Connect the Qn (inverted) signal to the D input, and your short pulse to the CLK pin. Connect the Sn and Cn pins high, so the part isn't forced high or low. Connect either of the Q output to an interrupt pin on the Teensy. Configure the interrupt for CHANGE. Set the interrupt to highest priority, so you're not "blind" when the USB interrupt is running.

When the pulses happen, the flip-flop will toggle. Since you're detecting either low-to-high or high-to-low, you'll get an interrupt for every pulse. Inside the interrupt, increment a 32 bit volatile variable. In your main program, just read it and print. Maybe store a prior copy and only do stuff when the count actually changes.

However, this scheme is limited to how quickly interrupts can run. If you get another pulse too soon, the you'll miss it.
 
Another option would be to use this circuit with the FreqCount library. But this will give you half the count, since only rising edges are captured. Pulses very close together could be handled well, so maybe half the total count is worth capturing (half of) many pulses if they come rapidly.

Normally FreqCount is used to convert the counts to frequency during the last gate interval. But you could pretty easily edit the code to instead accumulate the counts and print that info, rather than converting to frequency. This approach also has the downside that you get a result at the end of a gate interval, rather than very quickly after the pulse occurs. The minimum interval for FreqCount is 1 ms (at least using the code as-is... other intervals could be implemented with direct access to the timers).
 
Actually, we haven’t yet got any information about how often these very short pulses happen... So, everything is blind guessing. I’d really prefer if @godredrain would tell us more about the source of these pulses and how often or at which frequency these happen. From the oscilloscope picture, we can just guess that the whole pulse story is at least around 50ns before the next event happens.
 
thanks for everyone's recommend.
Sorry for the bad explain and didint get the point.

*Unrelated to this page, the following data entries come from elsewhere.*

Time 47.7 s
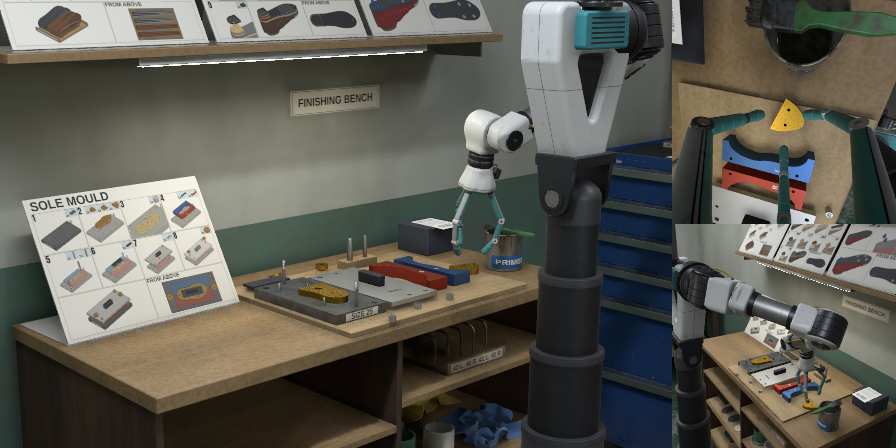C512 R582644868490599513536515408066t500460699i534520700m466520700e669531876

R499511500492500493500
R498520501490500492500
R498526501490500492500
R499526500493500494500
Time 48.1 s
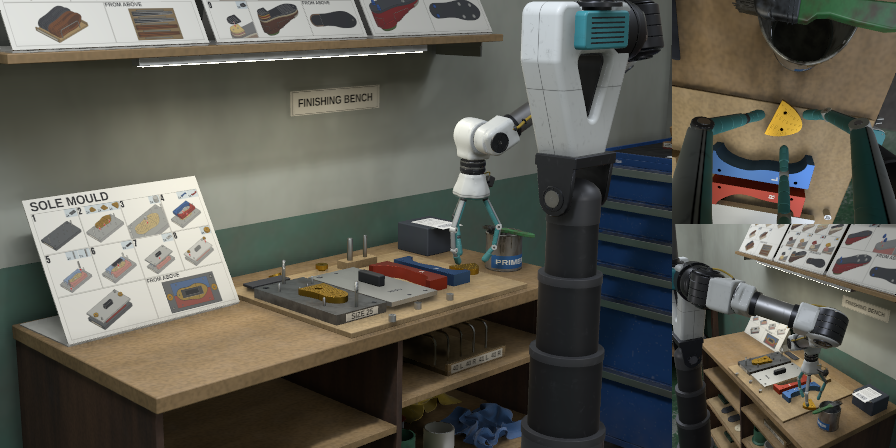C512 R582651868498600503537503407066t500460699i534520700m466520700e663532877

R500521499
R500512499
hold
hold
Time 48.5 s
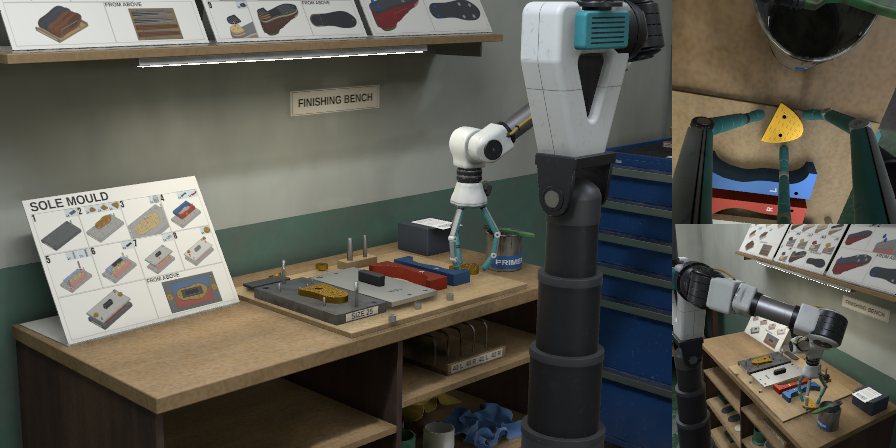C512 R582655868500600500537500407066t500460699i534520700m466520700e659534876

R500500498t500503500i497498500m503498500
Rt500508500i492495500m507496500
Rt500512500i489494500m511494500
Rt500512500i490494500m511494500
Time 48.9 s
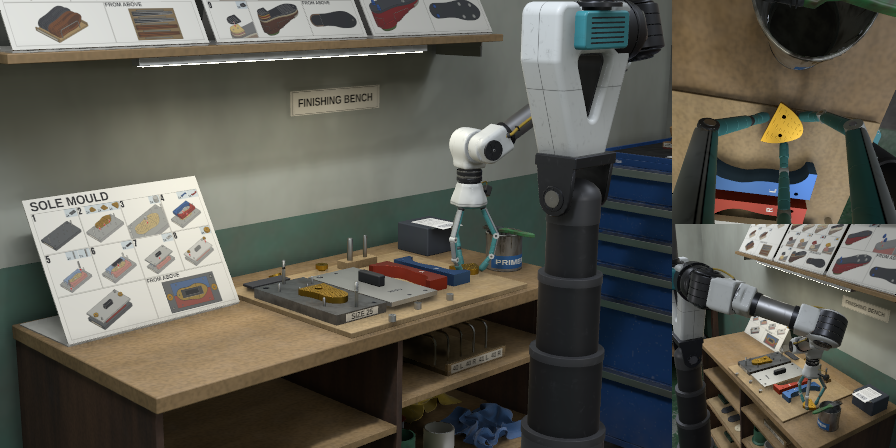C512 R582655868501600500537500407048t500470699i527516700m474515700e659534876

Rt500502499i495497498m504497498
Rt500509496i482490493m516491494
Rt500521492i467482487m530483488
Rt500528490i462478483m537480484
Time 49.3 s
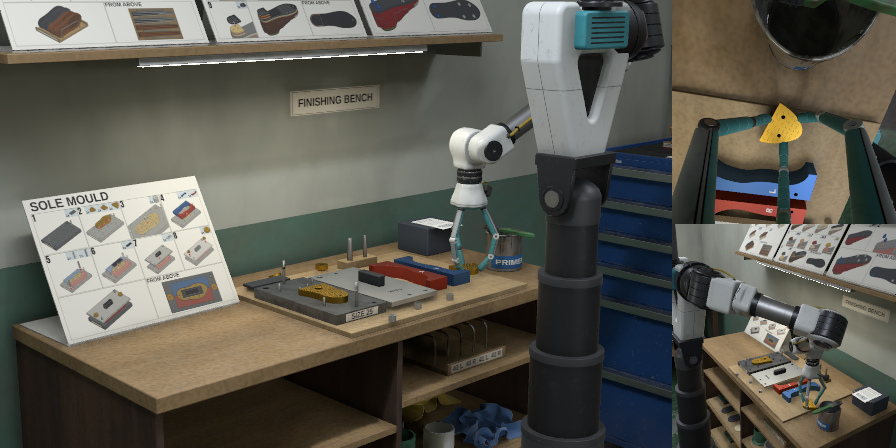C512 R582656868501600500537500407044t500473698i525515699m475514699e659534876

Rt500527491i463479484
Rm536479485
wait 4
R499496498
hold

Actually Im doing PMT pulse counting.
My PMT counting head is hamamtsu H10682-110.( https://www.hamamatsu.com/jp/en/product/type/H10682-110/index.html )
h10682-110.PNG
my case is when the PMT detect the photon it will give a pulse with a pulse width 10ns and +4.4V pulse height
the pulse-pair resolution 20ns(the pulse is about 20ns between pulse with pulse)

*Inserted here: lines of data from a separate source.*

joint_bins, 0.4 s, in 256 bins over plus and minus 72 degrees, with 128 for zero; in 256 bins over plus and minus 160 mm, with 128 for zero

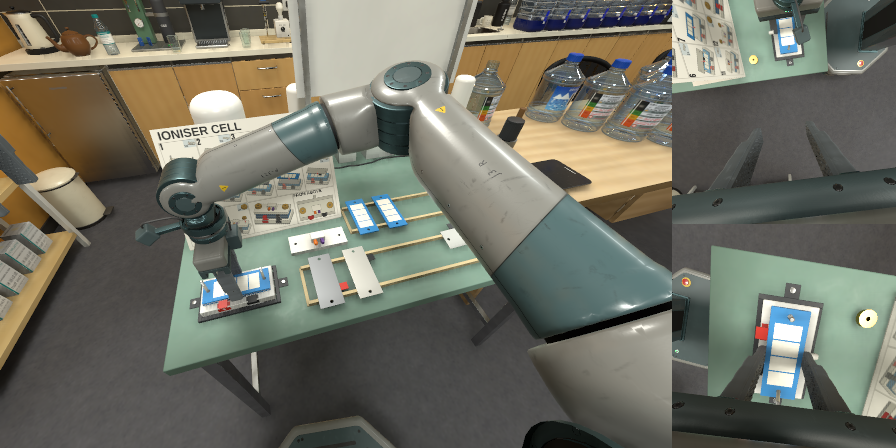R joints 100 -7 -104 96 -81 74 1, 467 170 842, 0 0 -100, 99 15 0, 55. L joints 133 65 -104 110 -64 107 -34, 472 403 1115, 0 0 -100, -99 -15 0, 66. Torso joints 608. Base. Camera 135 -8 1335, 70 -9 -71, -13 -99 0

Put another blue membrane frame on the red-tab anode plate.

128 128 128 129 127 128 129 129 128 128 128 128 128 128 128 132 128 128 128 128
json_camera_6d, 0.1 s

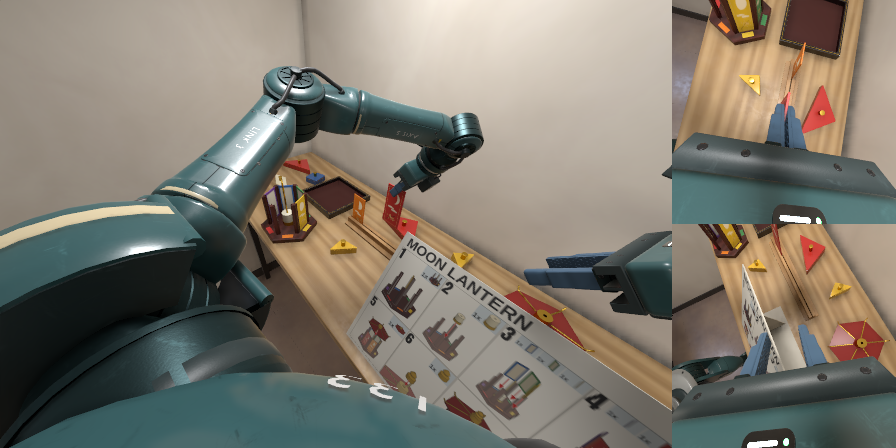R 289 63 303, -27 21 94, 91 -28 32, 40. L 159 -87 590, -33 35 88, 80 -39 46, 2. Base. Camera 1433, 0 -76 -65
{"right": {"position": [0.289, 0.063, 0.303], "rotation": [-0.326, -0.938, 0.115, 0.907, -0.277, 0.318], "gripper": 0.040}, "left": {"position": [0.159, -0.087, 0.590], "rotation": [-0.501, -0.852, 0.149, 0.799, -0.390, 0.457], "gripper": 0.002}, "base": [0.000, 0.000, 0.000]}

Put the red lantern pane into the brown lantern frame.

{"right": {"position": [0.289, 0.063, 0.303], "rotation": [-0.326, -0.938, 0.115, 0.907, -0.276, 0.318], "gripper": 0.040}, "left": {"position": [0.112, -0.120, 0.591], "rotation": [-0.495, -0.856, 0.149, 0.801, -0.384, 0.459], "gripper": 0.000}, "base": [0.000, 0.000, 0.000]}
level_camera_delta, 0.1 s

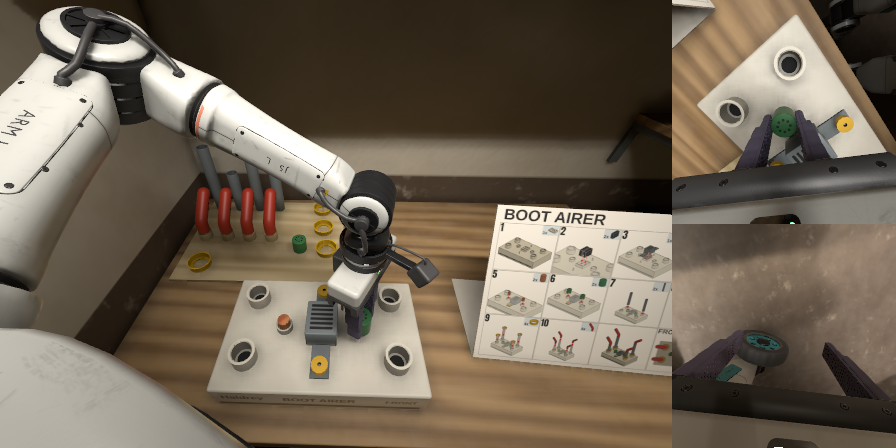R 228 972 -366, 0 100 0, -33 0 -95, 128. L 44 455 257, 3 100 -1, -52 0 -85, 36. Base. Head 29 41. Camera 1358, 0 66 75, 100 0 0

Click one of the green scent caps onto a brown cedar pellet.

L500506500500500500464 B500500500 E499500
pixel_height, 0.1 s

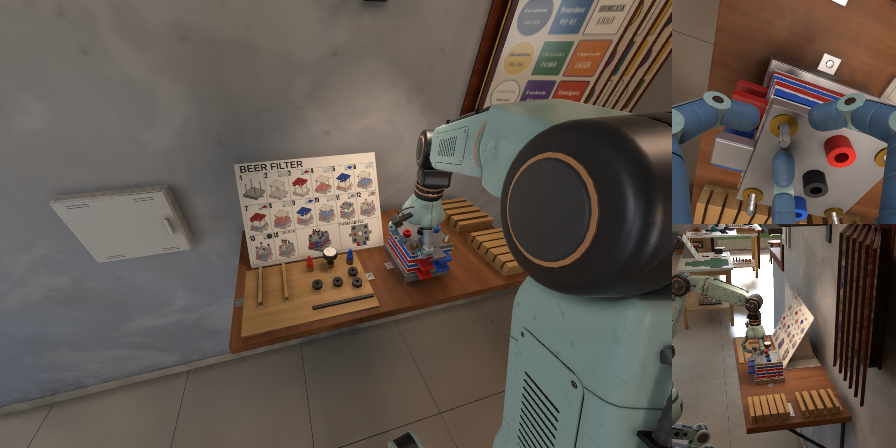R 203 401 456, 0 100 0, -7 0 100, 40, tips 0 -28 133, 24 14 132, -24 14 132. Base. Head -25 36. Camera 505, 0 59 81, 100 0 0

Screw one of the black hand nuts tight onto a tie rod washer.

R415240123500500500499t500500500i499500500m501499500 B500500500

i need to count in the gate time (ex: 1s) to count how many pulse there is
so is that good for FreqCount library in teeny?
 
20ns corresponds to 50 MHz. That could still work on a Teensy 3.6 although it’s somewhat close to the limits. Just try it out, using a resistive voltage divider, making sure that the peak voltage at the Teensy’s input will not exceed 3.3V.
In case you find that the result is not reliable, you might still add a RF pre-divider IC as they are used in RF frequency counters. But one step after the other.